Sono nel mio ufficio a trafficare con le scartoffie, osservo dalla vetrata il paesaggio circostante dal grattacielo del quartier generale di polizia dove lavoro.
Percepisco il rumore del traffico cittadino.
Lo sguardo scorre sulle auto in coda in strada, sento i clacson risuonare poi pian piano i rumori sciamano.
Lancio lo sguardo alla scrivania, la foto nella cornice che mi ritrae insieme ai miei fratelli, Nathan e Matthew, in posa sorridenti e in divisa di polizia, Nathan dai capelli castani e gli occhi azzurri, sorride accanto a me al centro il ragazzo dai capelli neri e occhi azzurri, e alla mia destra Matthew che mi tiene una mano sulla spalla, è molto simile a Nathan essendo gemelli.

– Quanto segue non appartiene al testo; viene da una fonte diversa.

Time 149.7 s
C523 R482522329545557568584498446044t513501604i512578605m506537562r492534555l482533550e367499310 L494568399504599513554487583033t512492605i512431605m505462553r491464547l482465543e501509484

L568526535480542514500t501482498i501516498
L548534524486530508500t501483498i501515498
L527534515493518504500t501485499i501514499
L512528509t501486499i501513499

Mi perdo nei pensieri riguardanti mio fratello Nathan, sono entrato di nuovo nella squadra di polizia, ma lavoro in una sede diversa dalla sua.
In passato ho avuto problemi legati alla dipendenza da stupefacenti e, mi costò il lavoro, per poco rischiai di perdere anche Nathan. Ero un mostro, non ero più me stesso a tal punto che, in un litigio con Nathan, rischiai di ucciderlo. Mio fratello che voleva solo salvarmi...
Dio, quanti anni sono trascorsi da quel giorno! Se adesso sono di nuovo me stesso lo devo solo a lui e al sostegno della mia famiglia, dopo un lungo tempo in un centro di disintossicazione finalmente sono uscito dal tunnel della droga.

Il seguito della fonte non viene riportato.